A Quaresma de 2026 inicia com cenário favorável para os consumidores paranaenses. De acordo com o Departamento de Economia Rural, da Secretaria da Agricultura e do Abastecimento do Parana, o filé de tilápia registrou queda média de 5% no varejo em comparação com janeiro de 2025.
Os dados do Instituto Brasileiro de Geografia e Estatistica, por meio do IPCA, reforçam essa tendência, apontando redução próxima de 12% no período analisado.

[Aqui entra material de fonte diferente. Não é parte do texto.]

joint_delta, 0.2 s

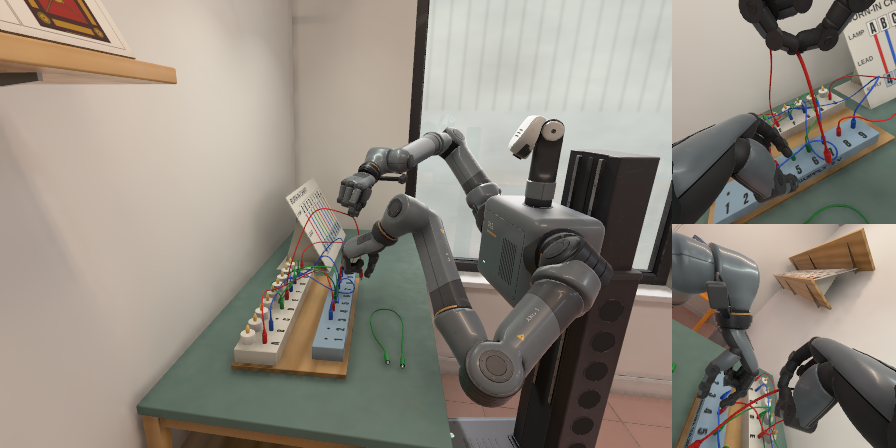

O movimento ocorre justamente no momento em que aumenta a demanda por pescados, em função do calendário religioso.
O Parana mantém posição de destaque na piscicultura brasileira, especialmente na produção e exportação de tilápia. Em 2024, o Estado atingiu 250 mil toneladas produzidas, crescimento de 17% em relação às 213 mil toneladas do ano anterior.
A combinação entre aumento de oferta e maior eficiência produtiva ajuda a explicar o recuo nos preços ao consumidor neste início de Quaresma.
No segmento de ovos, houve elevação nos preços em Curitiba, impulsionada pela volta às aulas e pela redução sazonal da oferta nacional. O período religioso também contribui para a migração do consumo de carnes vermelhas para proteínas alternativas.
Apesar da alta recente, o Deral aponta que os valores atuais permanecem 22,4% inferiores aos registrados em 2025. A expectativa para as próximas semanas é de estabilidade até o encerramento da Quaresma.
A safra 2025/2026 da cebola foi encerrada com produção de 116,8 mil toneladas em 2,8 mil hectares - volume 9,5% inferior ao ciclo anterior. Mesmo assim, o excesso de oferta nacional pressionou os preços pagos ao produtor.
A região de Curitiba responde por 28,5% da produção estadual, ocupando a segunda colocação no ranking paranaense, atrás apenas de Guarapuava. Ainda restam 34,7 mil toneladas em estoque, exigindo planejamento na comercialização.
O mercado externo segue aquecido para a carne de peru. O Paraná consolidou-se como o terceiro maior exportador nacional no último ciclo, com aumento de 61,7% na receita cambial e 9% no volume embarcado.
Entre janeiro e dezembro de 2025, os principais destinos foram México, Chile, África do Sul, Peru e Reino Unido. No ranking nacional, o Estado ficou atrás de Santa Catarina e Rio Grande do Sul.
Na pecuária leiteira, a relação de troca está em 25,75 litros de leite por saca de milho, acima da média de 2025 (24,73 litros). Embora o indicador não sinalize desequilíbrio generalizado, algumas regiões registram preço médio abaixo de R$ 2,00 por litro entregue à indústria, o que pressiona a rentabilidade do produtor.